The master validation plan also indicates how to deal with any deviation and the time interval permitted between each validation.
Equipment & Systems Validation: A sequence of steps is involved in the validation of a equipment or system. Traditionally these steps are identified as design qualification (DQ), installation qualification (IQ), operational qualification (OQ), and performance qualification (PQ).
1. Design qualification (DQ): Design qualification is necessary when planning and choosing a new equipment or systems to ensure that components selected will have adequate capacity to function for the intended purpose, and will adequately serve the operations or functions of another piece of equipment or operation.

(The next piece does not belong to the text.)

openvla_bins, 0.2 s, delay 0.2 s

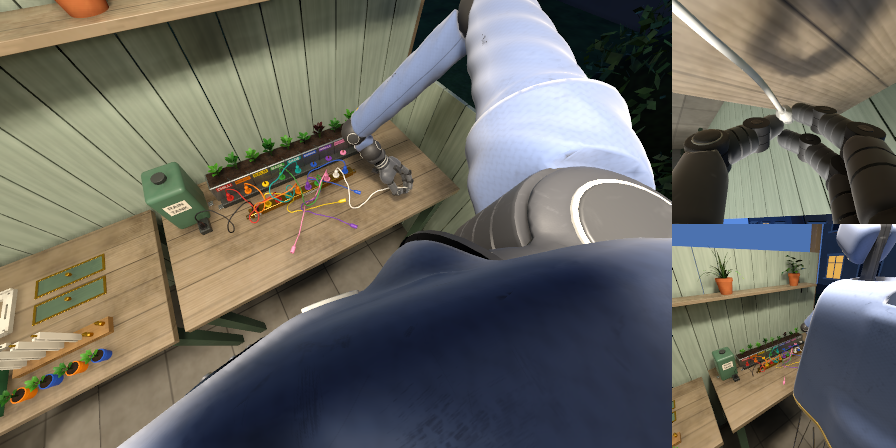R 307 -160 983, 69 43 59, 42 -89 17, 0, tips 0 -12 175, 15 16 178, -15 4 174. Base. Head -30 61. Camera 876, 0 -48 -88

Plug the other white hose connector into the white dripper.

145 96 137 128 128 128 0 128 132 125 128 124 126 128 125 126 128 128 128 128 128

2. Installation qualification (IQ): Installation qualification ascertains that all of the unit components are installed as per specifications and according to the design drawings. It provides a construction verification in that the established specifications have been complied with. This also involves instrument connections. The IQ ensures the suitability of the completed system.
3. Operational qualification: operational qualification verifies the capability of the equipment to perform satisfactorily within operational limits. The goal of the OQ is to evaluate the limits of control within which the validated system is expected to perform and obtain information to evaluate changes to operation. Alarm conditions for utilities such as low steam pressure or instrument air; differential pressure limits; high or low, are a few examples of events that should be confirmed as functioning correctly.
4. Performance qualification: the purpose of the PQ is to provide rigorous testing to demonstrate the effectiveness and reproducibility of the total integrated process. This results in a documentation of the systems consistent performance as designed and operated. All the acceptance criteria are to be met under the worst-case process conditions. Failures should be identified and corrected and tests should be rerun to confirm the elimination of their causes.
After the intensive monitoring phase has been successfully completed, the system should undergo a long term evaluation, for perhaps a year or more. It is considered qualified or validated, based upon the data from the first monitoring phase, but due to time dependent effects, including the variables, long term evaluation is appropriate before a system is considered validated.
Process validation: A process is a series of interrelated functions and activities using a variety of specified actions and equipment which is designed to produce a defined result. To validate the reproducibility and consistency of a process, the full defined process is carried out using validated equipment.
Types of process Validation: Depending on when it is performed in relation to production, validation can be prospective, concurrent and retrospective.
1. Prospective Validation: It is normally applied to all processes and it must be performed before the firm introduces an entirely new product or when there is a change in the manufacturing process that may affect the product’s characteristics.
2. Retrospective Validation: It is normally applied to the systems or processes which are functioning well and consistently producing good products, already in distribution but such systems or processes have not previously been validated. Such type validation may be achieved by the review of historical manufacturing and testing data.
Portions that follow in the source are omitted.